Like the Abrahamic Covenant of old, the New Covenant of Christ is an agreement between God and Himself whereby He promised to bless the recipients of the covenant with certain stated blessings.  Also like the Abrahamic Covenant, a Christian does not make a covenant with God or others, and, he does not participate in its ratification.  He simply trusts God to keep His covenantal promises as he enters a covenantal relationship with Jesus as the characteristics of the covenant are experienced among fellow believers. 

 

The concept of a covenant community is seen at the Last Supper, which in itself was a covenant meal.  Luke 22:20 reads:

 

"In the same way he [Jesus] also took the cup after supper and said, 'This cup is the new covenant in my blood, which is poured out for you.'"

 

We often think the sharing of the cup and loaf by Jesus among the Twelve was a symbolic prediction of the New Covenant's ratification upon the death of Jesus.  It was that, but it was more.  When Jesus shared the cup and loaf, elements signifying Himself, I believe He was inviting those men to share in His very life, which was eventually realized when the Spirit of Jesus entered their being, as seen in Acts 2.  

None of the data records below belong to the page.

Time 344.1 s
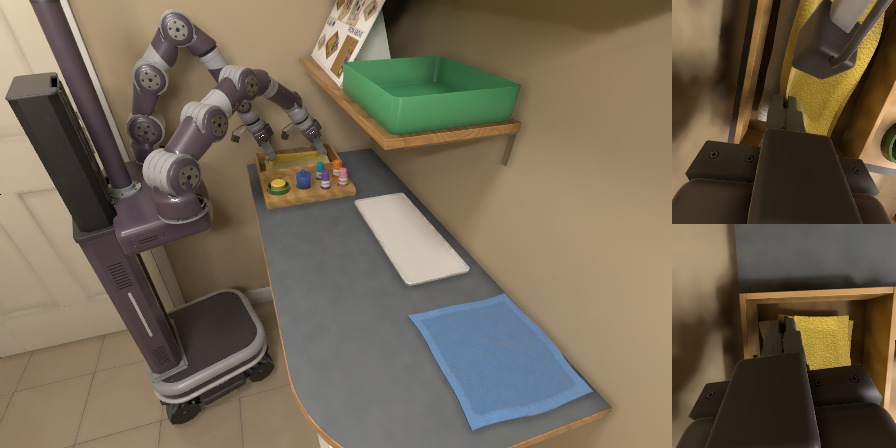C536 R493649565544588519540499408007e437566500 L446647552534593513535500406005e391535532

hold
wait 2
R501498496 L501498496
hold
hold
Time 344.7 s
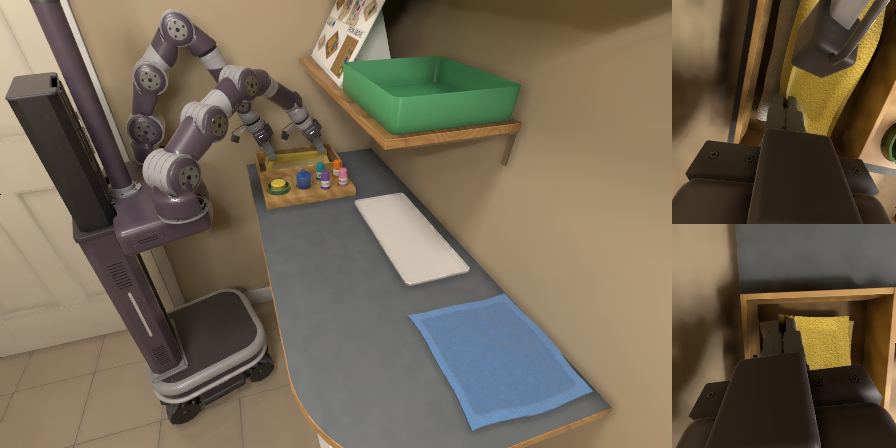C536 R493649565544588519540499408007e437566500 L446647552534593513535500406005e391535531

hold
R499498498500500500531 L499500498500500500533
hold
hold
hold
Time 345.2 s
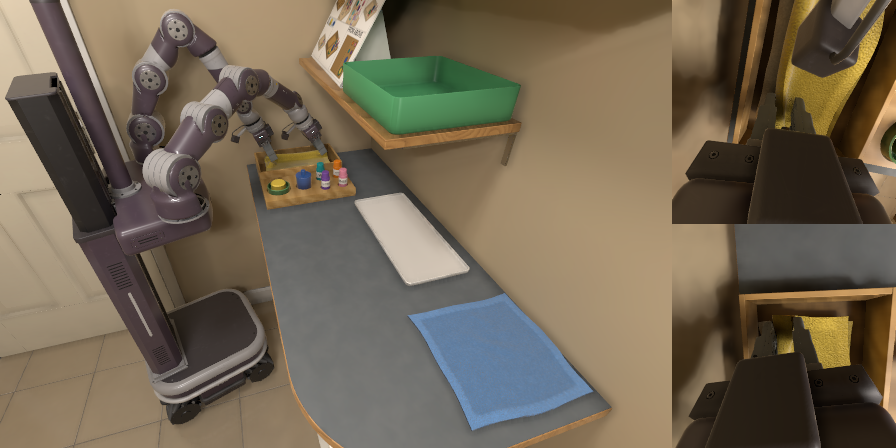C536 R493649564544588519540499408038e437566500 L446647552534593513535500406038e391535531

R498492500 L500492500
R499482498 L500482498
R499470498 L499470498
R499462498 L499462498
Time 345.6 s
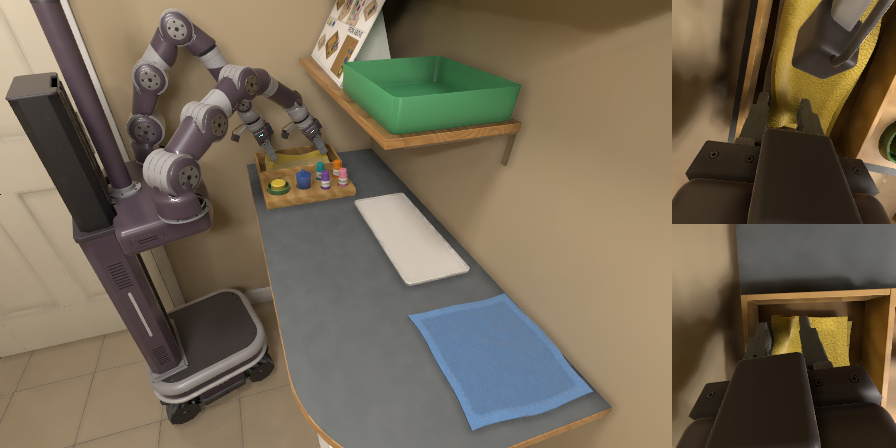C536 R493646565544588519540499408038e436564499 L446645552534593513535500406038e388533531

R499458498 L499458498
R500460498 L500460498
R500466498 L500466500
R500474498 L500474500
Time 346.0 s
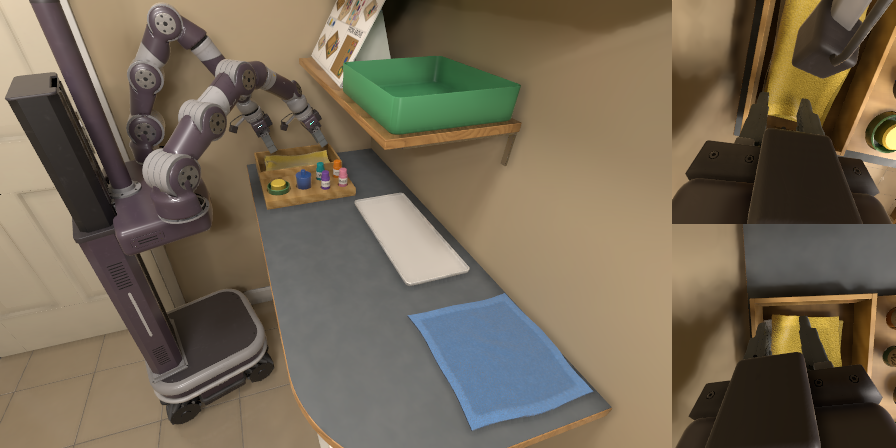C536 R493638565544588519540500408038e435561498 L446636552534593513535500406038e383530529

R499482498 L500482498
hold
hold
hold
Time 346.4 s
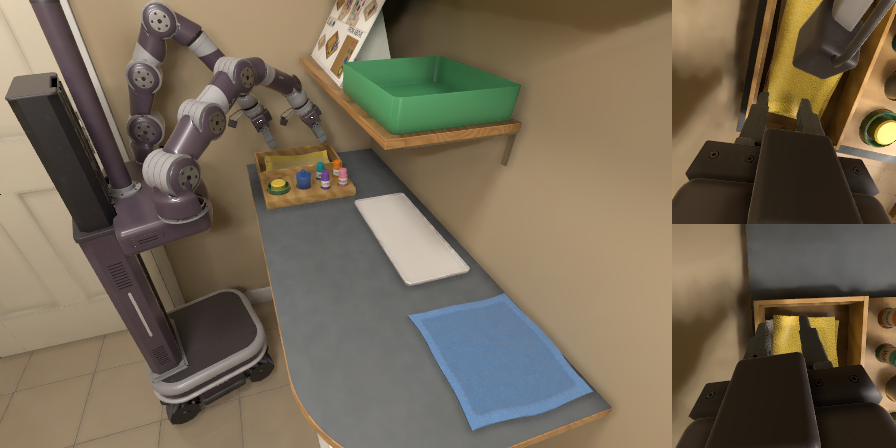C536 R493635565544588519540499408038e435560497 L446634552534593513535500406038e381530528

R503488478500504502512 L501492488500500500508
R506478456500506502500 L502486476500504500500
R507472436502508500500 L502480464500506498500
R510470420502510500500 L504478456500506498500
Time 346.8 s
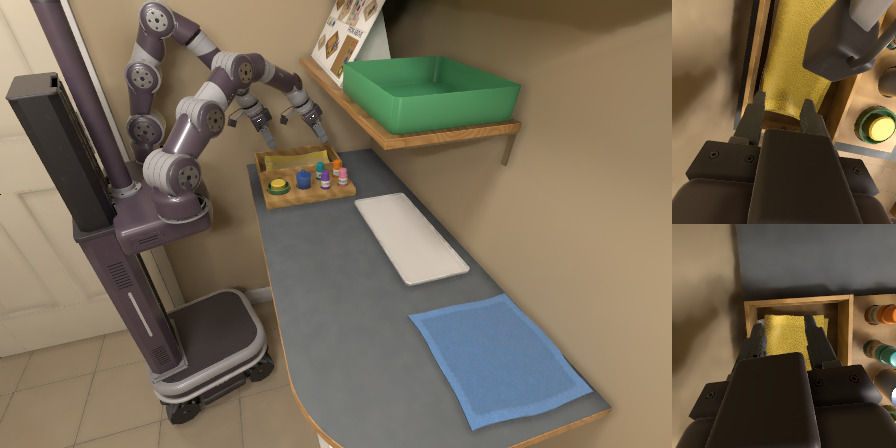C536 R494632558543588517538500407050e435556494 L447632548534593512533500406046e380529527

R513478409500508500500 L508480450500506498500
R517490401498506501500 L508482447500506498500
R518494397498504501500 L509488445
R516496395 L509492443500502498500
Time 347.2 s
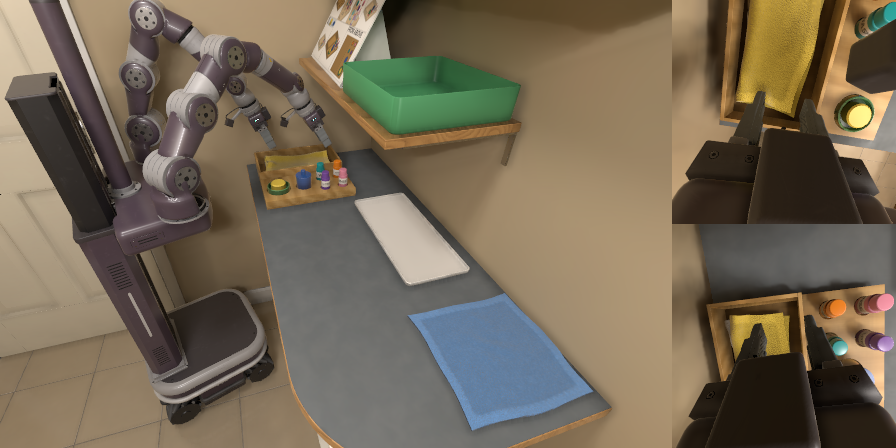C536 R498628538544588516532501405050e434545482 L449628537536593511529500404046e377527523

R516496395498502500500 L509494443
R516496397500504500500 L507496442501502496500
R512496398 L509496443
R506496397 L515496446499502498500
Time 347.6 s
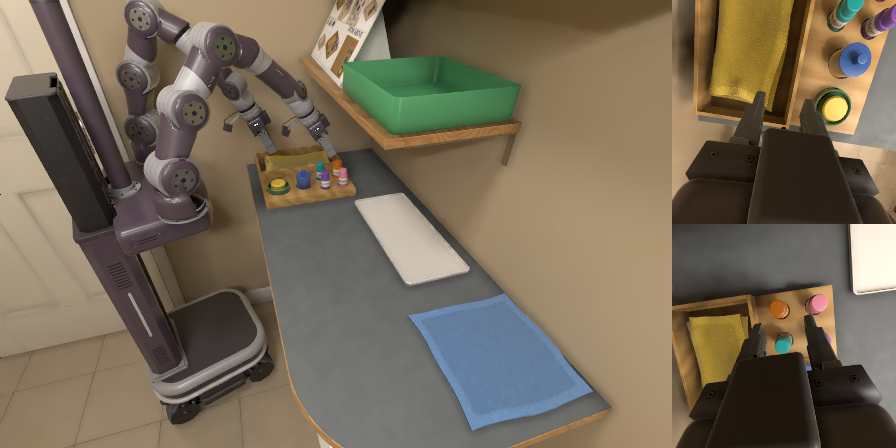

It was then, that the Twelve's, and those with them, entrance into a covenantal relationship with Jesus was fully realized, resulting in them becoming recipients of the New Covenant. 

 

By virtue of the fact that these people had all been immersed into the same Holy Spirit, they automatically entered into a covenantal relationship with each other, as I believe is implied in 1 Corinthians 12:13.              

 

"For we were all baptized [immersed] by one Spirit so as to form one body — whether Jews or Gentiles, slave or free—and we were all given the one Spirit to drink."

 

According to 1 Corinthians 12:13, when Jesus shared His life with me through the reception of His Spirit into my life, I was also immersed into the lives of other beneficiaries of the New Covenant.  It is there where the love, loyalty, and all characteristics of the New Covenant have been experienced in my life.      

 

The New Covenant is an agreement between God and Jesus whereby they consented to facilitate the stated blessings of the agreement to those who would enter a covenantal relationship with them.  Like Abraham in the Old Testament and the Twelve at the Last Supper, I did not make a covenant with Jesus or with any fellow believer, except that is, with my believing wife.  I simply trusted Jesus to fulfill His covenantal promises as I, along with others, joined the covenantal circle of Father, Son, Spirit, in the Covenantal Community of Christ.